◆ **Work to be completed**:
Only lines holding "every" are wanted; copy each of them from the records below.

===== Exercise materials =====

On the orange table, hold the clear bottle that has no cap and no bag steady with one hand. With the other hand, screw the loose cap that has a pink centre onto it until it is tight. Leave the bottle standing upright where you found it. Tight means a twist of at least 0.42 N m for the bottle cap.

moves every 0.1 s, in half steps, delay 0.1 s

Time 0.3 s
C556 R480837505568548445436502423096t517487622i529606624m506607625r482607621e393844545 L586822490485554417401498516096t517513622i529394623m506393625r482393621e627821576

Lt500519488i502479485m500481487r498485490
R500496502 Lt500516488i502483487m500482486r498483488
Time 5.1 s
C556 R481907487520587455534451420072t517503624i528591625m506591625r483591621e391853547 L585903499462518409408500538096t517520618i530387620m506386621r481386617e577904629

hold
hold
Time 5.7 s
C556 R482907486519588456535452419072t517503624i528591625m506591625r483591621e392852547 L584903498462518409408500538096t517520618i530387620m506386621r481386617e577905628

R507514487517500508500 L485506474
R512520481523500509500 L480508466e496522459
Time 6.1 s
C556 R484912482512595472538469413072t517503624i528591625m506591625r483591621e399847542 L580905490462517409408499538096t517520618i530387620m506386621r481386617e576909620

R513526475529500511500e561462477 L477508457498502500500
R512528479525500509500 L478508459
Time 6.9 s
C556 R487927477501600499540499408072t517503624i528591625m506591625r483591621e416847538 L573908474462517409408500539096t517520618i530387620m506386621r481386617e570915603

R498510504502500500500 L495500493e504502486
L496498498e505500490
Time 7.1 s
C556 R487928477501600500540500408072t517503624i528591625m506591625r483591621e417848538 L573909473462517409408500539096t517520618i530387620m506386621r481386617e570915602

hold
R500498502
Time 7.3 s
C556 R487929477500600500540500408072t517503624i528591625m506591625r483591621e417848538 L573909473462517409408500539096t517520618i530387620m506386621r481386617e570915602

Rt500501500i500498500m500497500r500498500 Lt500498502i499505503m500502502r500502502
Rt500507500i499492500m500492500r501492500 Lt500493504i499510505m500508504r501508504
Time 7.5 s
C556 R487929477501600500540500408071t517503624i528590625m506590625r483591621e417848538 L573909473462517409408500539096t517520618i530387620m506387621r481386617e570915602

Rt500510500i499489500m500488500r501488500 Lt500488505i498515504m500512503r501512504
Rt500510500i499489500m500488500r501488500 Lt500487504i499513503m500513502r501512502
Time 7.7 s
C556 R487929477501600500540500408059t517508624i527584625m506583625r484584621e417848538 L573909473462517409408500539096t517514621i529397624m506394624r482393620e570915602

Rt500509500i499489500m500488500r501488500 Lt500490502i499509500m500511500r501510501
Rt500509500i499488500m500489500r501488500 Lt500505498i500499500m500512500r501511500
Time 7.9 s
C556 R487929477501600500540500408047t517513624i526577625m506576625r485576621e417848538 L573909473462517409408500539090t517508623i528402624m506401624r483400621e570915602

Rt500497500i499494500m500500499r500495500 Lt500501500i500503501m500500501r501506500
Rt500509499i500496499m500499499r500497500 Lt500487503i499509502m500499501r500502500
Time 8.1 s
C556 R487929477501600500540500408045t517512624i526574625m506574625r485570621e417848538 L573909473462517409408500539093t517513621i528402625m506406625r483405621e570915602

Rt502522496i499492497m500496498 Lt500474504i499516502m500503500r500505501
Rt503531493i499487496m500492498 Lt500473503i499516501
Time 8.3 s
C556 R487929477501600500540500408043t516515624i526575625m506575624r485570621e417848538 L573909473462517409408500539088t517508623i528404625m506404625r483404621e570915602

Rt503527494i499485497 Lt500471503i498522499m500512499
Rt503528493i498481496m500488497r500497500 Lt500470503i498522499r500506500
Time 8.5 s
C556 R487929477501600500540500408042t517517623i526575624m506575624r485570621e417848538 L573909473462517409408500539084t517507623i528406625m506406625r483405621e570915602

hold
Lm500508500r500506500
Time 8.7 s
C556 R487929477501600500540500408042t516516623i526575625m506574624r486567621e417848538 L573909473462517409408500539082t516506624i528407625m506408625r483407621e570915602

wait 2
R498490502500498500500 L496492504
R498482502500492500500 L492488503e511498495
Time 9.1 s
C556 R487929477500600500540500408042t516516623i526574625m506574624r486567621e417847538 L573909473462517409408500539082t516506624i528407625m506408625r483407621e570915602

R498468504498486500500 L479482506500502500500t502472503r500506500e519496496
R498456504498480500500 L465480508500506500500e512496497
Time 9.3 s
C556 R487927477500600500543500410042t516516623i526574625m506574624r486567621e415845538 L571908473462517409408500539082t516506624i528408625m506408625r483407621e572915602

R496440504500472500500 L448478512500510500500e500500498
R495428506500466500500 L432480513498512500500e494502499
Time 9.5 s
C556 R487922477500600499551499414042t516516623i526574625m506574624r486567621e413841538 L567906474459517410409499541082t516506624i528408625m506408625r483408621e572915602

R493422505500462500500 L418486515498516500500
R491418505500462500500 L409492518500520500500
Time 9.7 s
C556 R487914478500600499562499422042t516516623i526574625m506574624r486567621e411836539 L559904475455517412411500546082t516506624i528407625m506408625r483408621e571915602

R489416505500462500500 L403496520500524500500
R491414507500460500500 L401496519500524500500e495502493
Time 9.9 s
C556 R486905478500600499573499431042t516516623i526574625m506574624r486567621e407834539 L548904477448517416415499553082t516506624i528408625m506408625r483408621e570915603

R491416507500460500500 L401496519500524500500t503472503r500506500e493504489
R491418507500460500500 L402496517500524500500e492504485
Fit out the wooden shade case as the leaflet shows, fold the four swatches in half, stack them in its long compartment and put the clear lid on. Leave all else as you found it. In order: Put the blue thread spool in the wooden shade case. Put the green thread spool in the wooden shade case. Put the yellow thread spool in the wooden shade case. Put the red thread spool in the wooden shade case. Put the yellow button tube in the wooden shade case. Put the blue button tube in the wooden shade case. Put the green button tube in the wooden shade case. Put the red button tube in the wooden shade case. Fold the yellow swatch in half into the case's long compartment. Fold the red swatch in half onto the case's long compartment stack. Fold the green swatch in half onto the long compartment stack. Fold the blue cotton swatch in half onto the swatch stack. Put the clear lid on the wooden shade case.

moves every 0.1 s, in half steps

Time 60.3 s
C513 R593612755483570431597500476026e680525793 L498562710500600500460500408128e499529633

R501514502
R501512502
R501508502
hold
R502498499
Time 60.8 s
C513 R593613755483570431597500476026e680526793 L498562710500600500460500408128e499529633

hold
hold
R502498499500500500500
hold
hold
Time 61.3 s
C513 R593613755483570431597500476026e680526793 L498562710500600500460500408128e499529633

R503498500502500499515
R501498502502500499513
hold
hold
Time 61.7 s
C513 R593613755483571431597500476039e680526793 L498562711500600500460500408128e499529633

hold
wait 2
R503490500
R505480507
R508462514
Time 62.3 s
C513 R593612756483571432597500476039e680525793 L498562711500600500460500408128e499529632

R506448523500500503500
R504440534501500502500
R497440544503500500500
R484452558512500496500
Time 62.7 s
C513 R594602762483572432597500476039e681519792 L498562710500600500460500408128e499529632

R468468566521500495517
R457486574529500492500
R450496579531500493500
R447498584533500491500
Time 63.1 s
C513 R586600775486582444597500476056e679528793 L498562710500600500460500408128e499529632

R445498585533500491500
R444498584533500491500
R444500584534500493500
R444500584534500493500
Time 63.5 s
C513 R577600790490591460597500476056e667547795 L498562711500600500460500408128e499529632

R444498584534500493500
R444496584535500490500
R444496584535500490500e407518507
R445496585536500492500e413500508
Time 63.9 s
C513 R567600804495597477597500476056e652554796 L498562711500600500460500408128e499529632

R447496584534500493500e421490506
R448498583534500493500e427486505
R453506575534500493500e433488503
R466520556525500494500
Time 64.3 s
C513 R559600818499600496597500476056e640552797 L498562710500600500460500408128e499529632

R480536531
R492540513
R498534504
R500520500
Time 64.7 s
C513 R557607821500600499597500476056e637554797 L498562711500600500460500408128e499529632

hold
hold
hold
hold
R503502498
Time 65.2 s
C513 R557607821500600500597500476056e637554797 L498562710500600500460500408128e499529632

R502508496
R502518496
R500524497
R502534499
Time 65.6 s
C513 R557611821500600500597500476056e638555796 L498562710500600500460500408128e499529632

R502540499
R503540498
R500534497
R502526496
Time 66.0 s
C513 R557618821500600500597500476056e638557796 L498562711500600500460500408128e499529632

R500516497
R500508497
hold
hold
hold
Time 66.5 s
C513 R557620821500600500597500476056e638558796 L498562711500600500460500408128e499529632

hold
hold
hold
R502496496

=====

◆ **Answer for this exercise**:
moves every 0.1 s, in half steps, delay 0.1 s
moves every 0.1 s, in half steps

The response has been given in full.